Darfur: Insegurança causada por confrontos deixa áreas inacessíveis e povo sem assistência

Chefe de missão de Médicos Sem Fronteiras em Oeste de Darfur, Jean-Sébastien Matte, fala sobre a trabalho no Sudão

Dois milhões de pessoas continuam a viver nos campos de deslocados e o ataques contra as organizações humanitárias prejudicam o socorro.

Como você descreveria a situação dos deslocados internos em Darfur?

As condições de vida são melhores que há três anos, mas começaram a piorar há cerca de um ano e meio. No fim de 2003, começo de 2004, eu fazia parte da equipe que deu início às atividades de MSF em Oeste de Darfur. Comparado com aquela época, há muito mais organizações humanitárias em Darfur agora. A quantidade de água e alimentos distribuídos aumentou e as pessoas têm abrigo. Mas a superlotação ainda existe e o material de primeira necessidade que foi distribuído (cobertores, barracas, kits de higiene e comida, etc) não é renovado há cerca de um ano e meio.

Os dois milhões de deslocados continuam inteiramente dependentes da ajuda exterior. Os acampamentos onde vivem, que podem abrigar até 100 mil pessoas, são verdadeiras prisões a céu aberto. Sair para buscar lenha para cozinhar é sempre muito perigoso para as mulheres. Quanto aos homens, pouquíssimos se aventuram a sair, mesmo para procurar um hospital do governo, porque eles têm medo de serem considerados aliados de um ou outro grupo rebelde e serem presos. Os deslocados de Darfur estão em uma situação insustentável.

O nível de insegurança é tão grande quanto no passado?

A situação piorou bastante depois de maio deste ano. Em vez de levar à paz, o acordo assinado nesta data entre o governo do Sudão e um dos grupos rebeldes produziu o efeito contrário. As facções não-signatárias estão fragmentadas e lutam entre elas, o que afeta a população e também a nós, trabalhadores humanitários.

Os incidentes envolvendo as organizações de ajuda se multiplicaram nos três meses passados. Ataques, surras, roubos: nós estamos nos tornando cada vez mais alvos de agressões. Depois de maio, mais de 12 incidentes mortais envolvendo todos os grupos humanitários foram registrados, um número maior do que o obtido nos últimos dois anos.

Qual o impacto disso sobre nossas atividades?

Nós chegamos a desenvolver atividades que beneficiam até 200 mil pessoas em Niertiti, Zalingei e Mornay. Mas nossas atividades foram suspensas e isso certamente não é bom.
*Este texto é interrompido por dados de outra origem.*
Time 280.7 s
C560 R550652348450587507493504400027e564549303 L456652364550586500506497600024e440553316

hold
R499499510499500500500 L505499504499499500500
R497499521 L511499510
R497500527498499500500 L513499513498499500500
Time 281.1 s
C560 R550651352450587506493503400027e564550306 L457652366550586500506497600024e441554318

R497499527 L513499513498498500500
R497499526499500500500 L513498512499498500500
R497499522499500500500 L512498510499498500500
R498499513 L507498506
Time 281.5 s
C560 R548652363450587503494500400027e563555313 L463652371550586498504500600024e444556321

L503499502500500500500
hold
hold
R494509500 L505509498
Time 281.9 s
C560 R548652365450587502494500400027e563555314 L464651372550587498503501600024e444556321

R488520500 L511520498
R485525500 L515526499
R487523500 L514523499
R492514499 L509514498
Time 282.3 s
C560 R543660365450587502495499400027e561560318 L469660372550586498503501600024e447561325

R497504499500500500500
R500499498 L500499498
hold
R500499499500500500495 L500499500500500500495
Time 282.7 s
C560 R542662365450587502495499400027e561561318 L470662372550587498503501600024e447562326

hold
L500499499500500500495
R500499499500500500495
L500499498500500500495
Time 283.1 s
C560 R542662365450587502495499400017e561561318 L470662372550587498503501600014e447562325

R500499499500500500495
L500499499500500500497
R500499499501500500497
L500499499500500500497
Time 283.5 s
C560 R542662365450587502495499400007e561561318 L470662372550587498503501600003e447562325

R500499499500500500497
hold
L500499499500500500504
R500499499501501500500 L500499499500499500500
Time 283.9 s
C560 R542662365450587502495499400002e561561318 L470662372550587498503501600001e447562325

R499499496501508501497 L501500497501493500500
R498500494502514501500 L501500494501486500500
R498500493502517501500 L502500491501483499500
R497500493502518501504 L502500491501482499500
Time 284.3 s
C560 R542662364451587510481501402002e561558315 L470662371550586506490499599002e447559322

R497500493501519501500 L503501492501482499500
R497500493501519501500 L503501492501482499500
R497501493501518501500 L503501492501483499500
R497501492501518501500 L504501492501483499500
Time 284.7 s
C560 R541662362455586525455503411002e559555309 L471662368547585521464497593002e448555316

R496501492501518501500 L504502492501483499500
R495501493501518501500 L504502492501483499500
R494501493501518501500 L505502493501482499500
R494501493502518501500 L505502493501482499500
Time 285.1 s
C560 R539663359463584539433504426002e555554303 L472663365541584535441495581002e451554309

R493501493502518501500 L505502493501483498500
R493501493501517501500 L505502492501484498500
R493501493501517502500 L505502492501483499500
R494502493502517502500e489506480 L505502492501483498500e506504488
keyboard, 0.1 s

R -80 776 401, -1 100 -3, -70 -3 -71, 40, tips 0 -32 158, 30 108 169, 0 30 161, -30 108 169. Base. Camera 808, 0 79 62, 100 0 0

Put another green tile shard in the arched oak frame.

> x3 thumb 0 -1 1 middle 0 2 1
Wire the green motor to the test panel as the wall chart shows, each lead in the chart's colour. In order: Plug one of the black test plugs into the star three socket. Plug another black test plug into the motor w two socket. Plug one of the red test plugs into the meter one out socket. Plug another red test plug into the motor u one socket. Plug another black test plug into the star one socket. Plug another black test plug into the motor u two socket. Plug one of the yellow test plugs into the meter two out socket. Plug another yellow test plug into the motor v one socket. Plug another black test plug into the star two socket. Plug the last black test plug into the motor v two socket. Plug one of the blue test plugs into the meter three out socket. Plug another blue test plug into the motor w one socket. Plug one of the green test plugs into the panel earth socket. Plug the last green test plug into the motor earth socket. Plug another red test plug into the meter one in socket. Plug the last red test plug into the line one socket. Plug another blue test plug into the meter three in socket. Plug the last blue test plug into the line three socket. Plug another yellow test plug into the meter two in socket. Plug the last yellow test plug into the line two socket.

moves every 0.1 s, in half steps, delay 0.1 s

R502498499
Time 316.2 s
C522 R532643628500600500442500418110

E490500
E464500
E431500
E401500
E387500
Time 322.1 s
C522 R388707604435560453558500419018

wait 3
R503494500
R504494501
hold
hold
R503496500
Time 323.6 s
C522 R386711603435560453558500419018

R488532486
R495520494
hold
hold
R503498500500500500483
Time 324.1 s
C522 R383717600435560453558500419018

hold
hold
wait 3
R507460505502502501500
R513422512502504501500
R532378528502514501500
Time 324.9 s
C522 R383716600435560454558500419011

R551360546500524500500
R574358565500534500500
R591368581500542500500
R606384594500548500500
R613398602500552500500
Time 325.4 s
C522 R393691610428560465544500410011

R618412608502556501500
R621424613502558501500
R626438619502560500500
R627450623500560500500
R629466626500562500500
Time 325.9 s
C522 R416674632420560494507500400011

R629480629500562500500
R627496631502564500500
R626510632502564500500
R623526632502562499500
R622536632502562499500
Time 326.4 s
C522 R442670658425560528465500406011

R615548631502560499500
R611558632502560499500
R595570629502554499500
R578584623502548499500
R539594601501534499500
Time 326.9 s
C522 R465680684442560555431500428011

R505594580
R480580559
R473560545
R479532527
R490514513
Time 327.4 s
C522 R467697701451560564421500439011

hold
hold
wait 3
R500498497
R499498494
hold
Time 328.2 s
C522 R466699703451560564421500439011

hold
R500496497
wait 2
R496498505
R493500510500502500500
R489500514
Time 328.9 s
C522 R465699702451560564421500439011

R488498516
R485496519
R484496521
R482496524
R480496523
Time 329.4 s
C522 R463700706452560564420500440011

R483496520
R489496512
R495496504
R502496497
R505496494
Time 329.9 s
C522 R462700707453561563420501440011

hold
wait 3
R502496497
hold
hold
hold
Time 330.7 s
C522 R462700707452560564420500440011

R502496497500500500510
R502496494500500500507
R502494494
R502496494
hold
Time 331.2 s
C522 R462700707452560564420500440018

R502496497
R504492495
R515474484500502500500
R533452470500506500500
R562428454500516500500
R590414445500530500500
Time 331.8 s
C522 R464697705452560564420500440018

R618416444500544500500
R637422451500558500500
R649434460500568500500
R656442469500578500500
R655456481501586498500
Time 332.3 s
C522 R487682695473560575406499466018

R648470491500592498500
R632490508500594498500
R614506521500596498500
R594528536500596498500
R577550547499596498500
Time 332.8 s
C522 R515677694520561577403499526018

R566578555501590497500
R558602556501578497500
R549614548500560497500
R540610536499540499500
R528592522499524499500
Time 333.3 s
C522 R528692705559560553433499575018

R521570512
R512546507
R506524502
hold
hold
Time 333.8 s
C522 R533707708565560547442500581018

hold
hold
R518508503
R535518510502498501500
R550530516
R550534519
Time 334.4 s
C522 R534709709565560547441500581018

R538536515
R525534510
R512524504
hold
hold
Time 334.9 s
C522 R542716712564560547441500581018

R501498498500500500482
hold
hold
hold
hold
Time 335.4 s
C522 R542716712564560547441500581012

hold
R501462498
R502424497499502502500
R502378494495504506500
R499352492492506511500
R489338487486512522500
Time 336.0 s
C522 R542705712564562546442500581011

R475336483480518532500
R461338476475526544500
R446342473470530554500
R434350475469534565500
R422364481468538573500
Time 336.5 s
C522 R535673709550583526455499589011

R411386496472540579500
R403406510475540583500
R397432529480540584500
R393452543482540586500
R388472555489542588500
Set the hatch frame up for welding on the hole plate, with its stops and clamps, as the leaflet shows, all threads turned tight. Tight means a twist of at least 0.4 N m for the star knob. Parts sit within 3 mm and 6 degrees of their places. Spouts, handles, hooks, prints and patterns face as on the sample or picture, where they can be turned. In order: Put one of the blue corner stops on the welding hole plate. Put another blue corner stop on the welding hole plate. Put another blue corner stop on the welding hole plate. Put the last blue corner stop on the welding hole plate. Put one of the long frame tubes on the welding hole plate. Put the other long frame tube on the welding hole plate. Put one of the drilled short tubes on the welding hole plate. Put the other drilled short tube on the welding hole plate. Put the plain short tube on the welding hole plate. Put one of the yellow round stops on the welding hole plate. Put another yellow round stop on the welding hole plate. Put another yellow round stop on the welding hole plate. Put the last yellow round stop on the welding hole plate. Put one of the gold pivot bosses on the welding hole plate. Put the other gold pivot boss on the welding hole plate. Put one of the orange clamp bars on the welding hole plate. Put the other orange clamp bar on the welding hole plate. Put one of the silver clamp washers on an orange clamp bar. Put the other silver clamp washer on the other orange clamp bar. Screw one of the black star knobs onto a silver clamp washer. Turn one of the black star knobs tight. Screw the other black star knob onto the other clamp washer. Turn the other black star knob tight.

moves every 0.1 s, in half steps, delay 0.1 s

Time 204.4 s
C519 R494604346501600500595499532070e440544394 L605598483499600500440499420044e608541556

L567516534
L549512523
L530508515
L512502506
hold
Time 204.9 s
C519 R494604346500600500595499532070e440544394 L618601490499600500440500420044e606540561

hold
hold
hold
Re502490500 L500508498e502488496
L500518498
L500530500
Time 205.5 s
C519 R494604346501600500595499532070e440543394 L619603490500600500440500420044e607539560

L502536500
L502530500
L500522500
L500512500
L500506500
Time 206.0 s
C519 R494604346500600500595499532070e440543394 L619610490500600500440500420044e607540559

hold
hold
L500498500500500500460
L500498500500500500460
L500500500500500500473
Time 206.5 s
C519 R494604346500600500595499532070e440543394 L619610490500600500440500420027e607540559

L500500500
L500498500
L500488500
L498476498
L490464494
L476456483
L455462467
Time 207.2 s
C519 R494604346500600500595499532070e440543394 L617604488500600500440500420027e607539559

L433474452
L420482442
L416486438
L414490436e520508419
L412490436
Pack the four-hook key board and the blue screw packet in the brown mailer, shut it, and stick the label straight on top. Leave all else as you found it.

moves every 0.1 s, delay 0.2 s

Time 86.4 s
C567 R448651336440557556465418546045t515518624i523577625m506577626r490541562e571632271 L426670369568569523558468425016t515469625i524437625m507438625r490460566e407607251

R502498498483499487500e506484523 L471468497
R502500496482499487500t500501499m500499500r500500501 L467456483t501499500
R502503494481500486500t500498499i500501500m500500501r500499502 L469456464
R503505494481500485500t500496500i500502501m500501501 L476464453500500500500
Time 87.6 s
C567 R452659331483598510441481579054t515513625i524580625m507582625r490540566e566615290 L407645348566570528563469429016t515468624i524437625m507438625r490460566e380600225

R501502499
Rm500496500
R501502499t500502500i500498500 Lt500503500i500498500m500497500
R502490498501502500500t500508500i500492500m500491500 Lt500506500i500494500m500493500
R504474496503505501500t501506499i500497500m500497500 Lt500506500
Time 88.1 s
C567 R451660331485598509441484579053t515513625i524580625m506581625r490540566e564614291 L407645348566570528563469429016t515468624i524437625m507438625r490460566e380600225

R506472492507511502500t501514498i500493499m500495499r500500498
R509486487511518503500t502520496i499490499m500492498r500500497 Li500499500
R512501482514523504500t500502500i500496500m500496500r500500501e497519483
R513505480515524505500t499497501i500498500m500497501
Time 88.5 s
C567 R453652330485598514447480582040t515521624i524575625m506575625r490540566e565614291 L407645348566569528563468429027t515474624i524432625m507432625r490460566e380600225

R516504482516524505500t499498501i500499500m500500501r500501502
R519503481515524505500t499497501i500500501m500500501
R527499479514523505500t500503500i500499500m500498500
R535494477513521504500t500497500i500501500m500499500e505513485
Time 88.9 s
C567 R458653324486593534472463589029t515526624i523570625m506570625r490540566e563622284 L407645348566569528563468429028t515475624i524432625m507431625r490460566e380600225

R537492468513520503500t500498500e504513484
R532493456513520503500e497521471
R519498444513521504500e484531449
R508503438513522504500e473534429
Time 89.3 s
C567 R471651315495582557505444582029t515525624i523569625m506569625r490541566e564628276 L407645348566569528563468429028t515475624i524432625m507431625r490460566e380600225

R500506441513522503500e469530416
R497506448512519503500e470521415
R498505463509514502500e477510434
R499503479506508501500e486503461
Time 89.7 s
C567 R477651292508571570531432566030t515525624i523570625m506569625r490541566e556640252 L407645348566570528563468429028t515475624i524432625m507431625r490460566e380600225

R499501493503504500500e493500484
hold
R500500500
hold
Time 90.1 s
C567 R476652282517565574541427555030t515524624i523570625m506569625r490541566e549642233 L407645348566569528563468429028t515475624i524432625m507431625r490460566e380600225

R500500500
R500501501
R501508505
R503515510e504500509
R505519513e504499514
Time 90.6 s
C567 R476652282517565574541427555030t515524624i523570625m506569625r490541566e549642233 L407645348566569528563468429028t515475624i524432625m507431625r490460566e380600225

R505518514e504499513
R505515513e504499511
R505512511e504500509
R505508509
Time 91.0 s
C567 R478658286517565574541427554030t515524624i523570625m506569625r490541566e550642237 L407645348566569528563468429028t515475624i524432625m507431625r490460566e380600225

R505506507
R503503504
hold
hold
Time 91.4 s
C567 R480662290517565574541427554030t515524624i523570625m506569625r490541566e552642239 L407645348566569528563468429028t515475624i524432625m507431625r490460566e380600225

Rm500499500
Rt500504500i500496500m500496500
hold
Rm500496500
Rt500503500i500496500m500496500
Hoje, a crescente insegurança nos impede de passar pela estrada que liga nossos três projetos. Desde o fim de setembro, não conseguimos mais levar de carro os pacientes de Mornay e de Niertiti que precisam de uma cirurgia para o hospital de referência de Zalingei.

Também devido à insegurança, não temos mais acesso a Djebel Marra, região montanhosa no centro de Darfur, zona rebelde onde vivem mais de 100 mil pessoas. Em meados de setembro, em meio a uma epidemia de cólera, tivemos de sair de Kutrum, onde atendíamos os doentes.

Ao partir, deixamos material no local e estamos tentando monitorar a situação. Mas com certeza há centenas de casos e muitas pessoas morrendo devido à falta de atendimento. Não temos como verificar a taxa de mortalidade por cólera, mas acreditamos que seja bastante alta.

Toda a zona Norte de Darfur está fora de nosso alcance e nem o governo, nem os diferentes grupos rebeldes vão nos deixar ter acesso. As populações civis têm acesso à água, comida, medicamentos? Não sabemos!

Quais são as perspectivas para os próximos meses, tanto para os trabalhadores humanitários quanto para a população de Darfur?

Vamos continuar a trabalhar nos campos de deslocamos onde ainda nos for permitido. A insegurança continua a ser um problema real porque nossas equipes são afetadas pelas conseqüências de um discurso duplo. De um lado, a comunidade internacional faz com que os deslocados acreditem que as tropas das Nações Unidas são capazes de restabelecer a paz. De outro, as autoridades respondem a uma propaganda que mostra os estrangeiros como protagonistas de "uma nova cruzada ". Dessa forma, esses dois discursos fazem com que nossas equipes se tornem alvo de atos violentos. Nós precisamos que as partes envolvidas no conflito respeitem nosso trabalho humanitário.